The trace should now be added to the list under "Traces". If you click on the small triangle next to it, the subtree should display the list of available analyses for this trace. In there, there should be the "UST Example Analysis" that was imported with the XML file earlier. The sub-tree of the analysis itself should show its outputs; the custom view defined in the file should be there.

If you double-click on the view's name, it will open the view in the current perspective.

If you have done everything correctly, the view should display the states we have defined for each of the thread in the application, the "connecting" states in yellow and the "established" states in green:

Congratulations! You now know how to:

• Instrument an application with UST tracepoints
• Take a trace of such an application
• Define a custom Trace Compass analysis tailored to this application
• Open the resulting view in the graphical viewer

Some extra homework for the avid reader:

• In the myprog.c program, increase the number of threads (nb_threads) to a number far above the number of CPUs you have. Re-compile, re-trace, and open the new trace in Trace Compass (you should not have to re-import the XML analysis file if you do not modify it). Now if you look at the duration - indicated in the tooltip - of some of the states, there should be many that are higher than the expected maximum of 50 microseconds defined in the program. Can you explain why?

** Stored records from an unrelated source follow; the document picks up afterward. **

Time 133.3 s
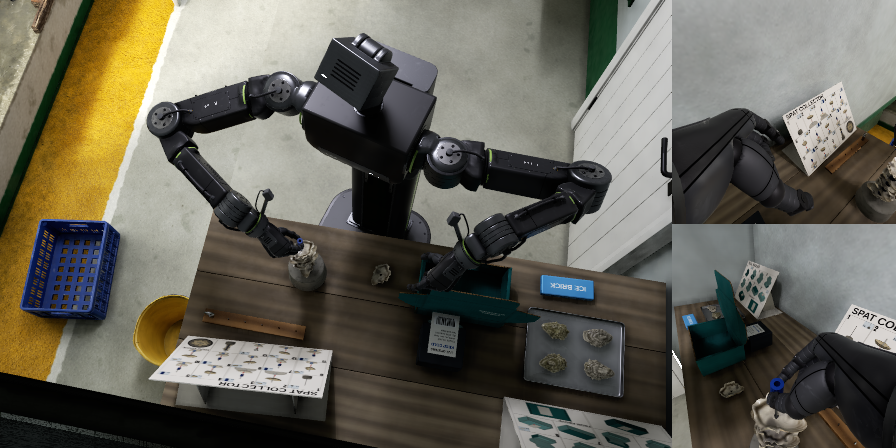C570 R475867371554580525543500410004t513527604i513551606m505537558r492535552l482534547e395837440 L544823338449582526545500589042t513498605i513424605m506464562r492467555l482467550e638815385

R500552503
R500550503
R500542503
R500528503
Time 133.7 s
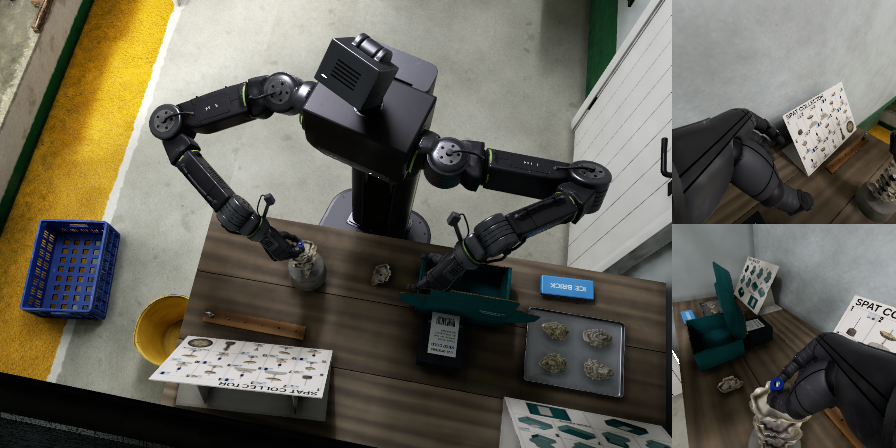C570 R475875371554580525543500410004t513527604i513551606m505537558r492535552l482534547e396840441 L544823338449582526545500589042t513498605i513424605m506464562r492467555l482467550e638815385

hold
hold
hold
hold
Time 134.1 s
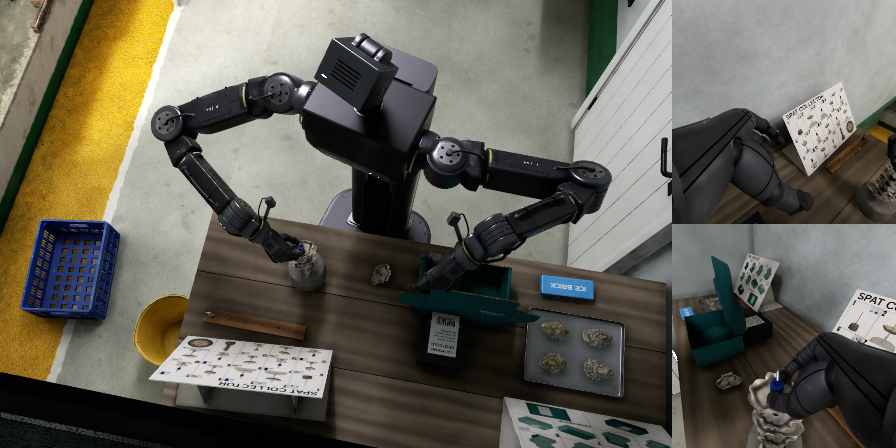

  • Hint: you can take a kernel trace at the same time as the program trace (add a lttng enable-event -k -a before lttng start), load it into Trace Compass into an experiment with the UST trace, and look at the Resource View. It should give some insight.

• Add an additional state in the program, and display it in the view in the color of your choice.

  • This will require adding a new tracepoint definition in ust_myprog.h, adding a waitFor() and a tracepoint in the program, and adding the definition of this state in the XML file. Then re-compile, re-trace, reload the analysis, and open the new trace.

  • This can represent the case of adding a new tracepoint to an existing application, or simply to start tracking a tracepoint that was not used before.